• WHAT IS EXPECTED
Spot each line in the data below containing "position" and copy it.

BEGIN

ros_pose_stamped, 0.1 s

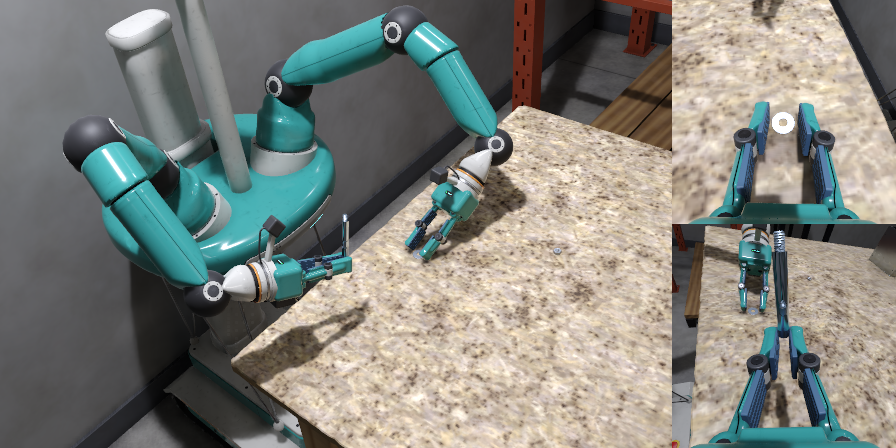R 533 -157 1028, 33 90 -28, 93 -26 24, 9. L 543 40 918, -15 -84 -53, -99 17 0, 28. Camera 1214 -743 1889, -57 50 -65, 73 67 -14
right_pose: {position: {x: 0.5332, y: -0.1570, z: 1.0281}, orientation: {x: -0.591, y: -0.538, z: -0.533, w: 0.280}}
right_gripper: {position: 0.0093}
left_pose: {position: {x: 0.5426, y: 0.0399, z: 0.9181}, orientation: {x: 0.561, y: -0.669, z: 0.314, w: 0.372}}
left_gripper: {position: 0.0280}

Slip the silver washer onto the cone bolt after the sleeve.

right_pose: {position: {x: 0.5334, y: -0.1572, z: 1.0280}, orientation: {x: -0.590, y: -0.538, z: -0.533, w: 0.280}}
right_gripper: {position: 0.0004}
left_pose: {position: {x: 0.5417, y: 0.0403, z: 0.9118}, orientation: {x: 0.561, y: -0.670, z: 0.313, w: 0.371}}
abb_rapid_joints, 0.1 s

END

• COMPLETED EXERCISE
right_pose: {position: {x: 0.5332, y: -0.1570, z: 1.0281}, orientation: {x: -0.591, y: -0.538, z: -0.533, w: 0.280}}
right_gripper: {position: 0.0093}
left_pose: {position: {x: 0.5426, y: 0.0399, z: 0.9181}, orientation: {x: 0.561, y: -0.669, z: 0.314, w: 0.372}}
left_gripper: {position: 0.0280}
right_pose: {position: {x: 0.5334, y: -0.1572, z: 1.0280}, orientation: {x: -0.590, y: -0.538, z: -0.533, w: 0.280}}
right_gripper: {position: 0.0004}
left_pose: {position: {x: 0.5417, y: 0.0403, z: 0.9118}, orientation: {x: 0.561, y: -0.670, z: 0.313, w: 0.371}}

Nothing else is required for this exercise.